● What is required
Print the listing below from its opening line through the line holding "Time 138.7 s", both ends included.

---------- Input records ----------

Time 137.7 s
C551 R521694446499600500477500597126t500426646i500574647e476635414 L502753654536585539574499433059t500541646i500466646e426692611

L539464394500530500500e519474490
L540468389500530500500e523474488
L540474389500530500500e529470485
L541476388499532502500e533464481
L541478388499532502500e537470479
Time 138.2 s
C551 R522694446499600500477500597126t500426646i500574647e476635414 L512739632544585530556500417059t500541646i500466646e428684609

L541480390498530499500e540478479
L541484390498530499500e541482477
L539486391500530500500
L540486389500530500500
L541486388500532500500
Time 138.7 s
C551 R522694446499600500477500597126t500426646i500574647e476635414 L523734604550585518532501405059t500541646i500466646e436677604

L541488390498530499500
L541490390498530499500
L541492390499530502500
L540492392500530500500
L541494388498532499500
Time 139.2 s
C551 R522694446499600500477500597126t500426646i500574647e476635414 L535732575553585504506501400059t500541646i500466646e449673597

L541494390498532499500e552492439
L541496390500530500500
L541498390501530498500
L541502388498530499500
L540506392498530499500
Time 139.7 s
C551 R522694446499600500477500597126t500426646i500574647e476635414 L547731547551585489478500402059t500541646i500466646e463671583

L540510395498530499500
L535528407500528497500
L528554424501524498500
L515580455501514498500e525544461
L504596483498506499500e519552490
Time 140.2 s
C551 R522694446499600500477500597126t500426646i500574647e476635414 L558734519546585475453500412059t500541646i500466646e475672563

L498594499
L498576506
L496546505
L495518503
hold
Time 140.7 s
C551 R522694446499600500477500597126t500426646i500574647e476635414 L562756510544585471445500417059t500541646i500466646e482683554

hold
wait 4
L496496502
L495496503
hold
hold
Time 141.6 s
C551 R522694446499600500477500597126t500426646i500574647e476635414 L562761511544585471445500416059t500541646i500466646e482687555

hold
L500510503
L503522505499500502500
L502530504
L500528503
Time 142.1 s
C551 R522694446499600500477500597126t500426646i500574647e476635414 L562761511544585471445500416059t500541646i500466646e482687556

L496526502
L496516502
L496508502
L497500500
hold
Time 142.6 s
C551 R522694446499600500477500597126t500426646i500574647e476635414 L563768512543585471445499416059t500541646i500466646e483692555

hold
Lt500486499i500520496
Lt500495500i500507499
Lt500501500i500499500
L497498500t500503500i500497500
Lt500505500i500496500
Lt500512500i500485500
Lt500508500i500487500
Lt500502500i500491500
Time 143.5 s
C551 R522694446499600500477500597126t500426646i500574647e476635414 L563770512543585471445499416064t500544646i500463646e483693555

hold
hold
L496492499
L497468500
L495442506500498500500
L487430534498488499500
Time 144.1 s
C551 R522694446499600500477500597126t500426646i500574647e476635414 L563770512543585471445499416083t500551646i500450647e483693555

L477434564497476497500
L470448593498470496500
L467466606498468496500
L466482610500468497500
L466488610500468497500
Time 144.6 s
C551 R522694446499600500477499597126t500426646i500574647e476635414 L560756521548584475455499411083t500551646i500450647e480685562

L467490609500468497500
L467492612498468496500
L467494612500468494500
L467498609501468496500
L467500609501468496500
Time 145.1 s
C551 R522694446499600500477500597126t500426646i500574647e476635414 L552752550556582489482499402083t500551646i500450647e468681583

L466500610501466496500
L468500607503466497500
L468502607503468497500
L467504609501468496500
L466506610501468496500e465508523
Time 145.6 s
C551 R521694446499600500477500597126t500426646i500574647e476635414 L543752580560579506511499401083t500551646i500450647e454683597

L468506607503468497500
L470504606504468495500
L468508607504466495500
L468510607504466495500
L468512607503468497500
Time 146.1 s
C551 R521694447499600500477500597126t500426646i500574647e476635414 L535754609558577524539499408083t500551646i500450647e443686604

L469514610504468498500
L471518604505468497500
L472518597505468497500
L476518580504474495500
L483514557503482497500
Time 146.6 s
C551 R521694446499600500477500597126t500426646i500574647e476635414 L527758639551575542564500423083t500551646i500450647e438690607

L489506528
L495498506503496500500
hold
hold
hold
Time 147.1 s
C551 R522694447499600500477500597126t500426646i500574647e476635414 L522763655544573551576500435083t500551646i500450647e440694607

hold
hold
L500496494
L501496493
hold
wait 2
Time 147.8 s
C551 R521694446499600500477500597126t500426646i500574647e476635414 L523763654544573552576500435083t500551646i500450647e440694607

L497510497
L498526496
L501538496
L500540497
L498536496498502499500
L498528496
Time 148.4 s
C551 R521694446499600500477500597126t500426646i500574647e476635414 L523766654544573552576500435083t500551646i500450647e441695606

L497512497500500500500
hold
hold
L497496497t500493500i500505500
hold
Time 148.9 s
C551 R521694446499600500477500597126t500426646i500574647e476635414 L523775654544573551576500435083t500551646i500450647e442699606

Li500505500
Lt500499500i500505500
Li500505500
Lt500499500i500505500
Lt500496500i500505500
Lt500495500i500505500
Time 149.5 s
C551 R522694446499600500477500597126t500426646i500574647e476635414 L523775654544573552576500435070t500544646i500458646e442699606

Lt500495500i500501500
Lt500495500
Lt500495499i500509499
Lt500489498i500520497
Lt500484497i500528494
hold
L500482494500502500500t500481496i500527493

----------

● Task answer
Time 137.7 s
C551 R521694446499600500477500597126t500426646i500574647e476635414 L502753654536585539574499433059t500541646i500466646e426692611

L539464394500530500500e519474490
L540468389500530500500e523474488
L540474389500530500500e529470485
L541476388499532502500e533464481
L541478388499532502500e537470479
Time 138.2 s
C551 R522694446499600500477500597126t500426646i500574647e476635414 L512739632544585530556500417059t500541646i500466646e428684609

L541480390498530499500e540478479
L541484390498530499500e541482477
L539486391500530500500
L540486389500530500500
L541486388500532500500
Time 138.7 s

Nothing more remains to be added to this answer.